Book Read Free

Meritorium (Meritropolis Book 2)

Page 15

by Joel Ohman


  “Okay,” Sandy said, “but, umm, I know I’ve never been in a chariot race before, but where are the horses?” She looked at the empty yoke resting in the dirt.

  Marta’s teeth gleamed in the sunlight. “Why, this is the Venatio, not just an ordinary chariot race. When they release the animals, we have to catch our steeds, harness them, and then make it through the obstacle course.” She pointed across the arena, to where a number of different obstructions had been assembled.

  “Oh, okay. Not so bad, I guess,” Sandy said.

  Janice snickered. “Yeah, we’ll see about that. The crowd’s calming down; it looks like we’re about to start. I think they’re about to release the animals.” She poked Sandy. “And in case you’ve forgotten already, do you really think they would send out normal horses for us? This is the Venatio—who knows what kind of mutant freak animals we’ll have to capture?”

  “Oh, yeah.” Sandy’s grip on her bow tightened.

  “Look sharp now,” Marta cautioned, gesturing down the line of chariots. “The other contestants are lining up.” She nudged Sandy. “And look—I hope you’re ready to beat your high-Score friends, because there they are.”

  Sandy craned her neck, peering down the starting line. Her eyes were quickly drawn to Grigor’s immense size, and, looking closer, she saw Charley by his side, apparently unharmed after his reckless antics with the javelin yesterday. Orson and Hank stood close by, each heavily armed. Together, the four looked like formidable opponents.

  Seeming to feel her eyes on him, Charley turned, his eyes hard and brooding, until he saw her upraised hand. A relieved smile burst onto his face, soon replaced by his typical cocky grin. Lifting his hand, he mouthed the words: good luck.

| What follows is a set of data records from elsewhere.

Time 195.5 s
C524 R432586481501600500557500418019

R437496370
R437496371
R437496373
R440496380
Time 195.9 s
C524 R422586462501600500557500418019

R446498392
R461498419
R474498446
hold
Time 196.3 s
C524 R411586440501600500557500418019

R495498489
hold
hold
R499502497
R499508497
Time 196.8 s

  Fluttering her fingers in return, she felt her heart skip a beat, as she wondered, was it so wrong for her to take comfort in his confidence? That abrasive, devil-may-care attitude could be grating at times, sure, but his confidence in the face of danger was contagious. She needed that; she needed him, no matter what Marta might think. Watching him turn back to say something to Grigor, the naked relief at seeing her safe plainly evident on his face, she was struck with the thought: maybe he needed her just as much as she needed him.

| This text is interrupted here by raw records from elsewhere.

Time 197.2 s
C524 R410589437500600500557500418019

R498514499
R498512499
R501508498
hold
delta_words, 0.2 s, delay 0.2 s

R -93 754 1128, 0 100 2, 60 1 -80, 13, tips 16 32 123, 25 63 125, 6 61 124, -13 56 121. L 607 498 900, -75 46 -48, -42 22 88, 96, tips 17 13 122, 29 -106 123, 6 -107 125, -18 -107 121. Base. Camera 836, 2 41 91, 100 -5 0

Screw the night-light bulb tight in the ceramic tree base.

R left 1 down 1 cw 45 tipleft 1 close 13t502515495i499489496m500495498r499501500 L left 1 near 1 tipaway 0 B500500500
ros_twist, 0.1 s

  “Are you done daydreaming? We have a race to win,” Marta said. “Our goal is to win, and to do that we have to beat everyone.” She looked closely into Sandy’s eyes. “And by everyone, I mean everyone. Do you understand?”

  “Of course.”

  “Good, here’s what’s going to happen.” Marta motioned the three women closer. “Helga, you and I will be guarding the chariot; we have to make sure that we keep this chariot.” She patted the knife in her belt. “Some of the other chariots won’t be up for the mileage needed to finish the race, I’m afraid.”

  “And what about us?” Janice asked.

  “I’m getting to that.” Marta held up her palm. “Your and Sandy’s task will be to watch the tunnels for animal combos: anything that looks suitable to pull us, catch them and harness them up.”

  “And those that don’t look suitable?” Sandy asked, picking at her bowstring.

  Her teeth of gleaming white continued to dazzle in the sunshine, but Marta’s eyes were cold. “Kill them.”

  “Got it,” Janice said, hefting her blade.

  Marta turned her steely gaze to Sandy. “How bout you, Pretty?”

  Sandy looked down. “Got it.”

  Marta carried on with her instructions, all the while watching the arena. “Anything, or anyone, that poses a threat to us winning the race must be dealt with. We can’t be thought of as weak, or soft.” Her eyes locked on Sandy’s. “Do you understand?”

  “I said I got it.”

  The sound of a gong pealed out, sending reverberations rippling across the amphitheater and up Sandy’s neck.

  “Here we go.” Janice tugged Sandy’s sleeve and pointed to the nearest open tunnel.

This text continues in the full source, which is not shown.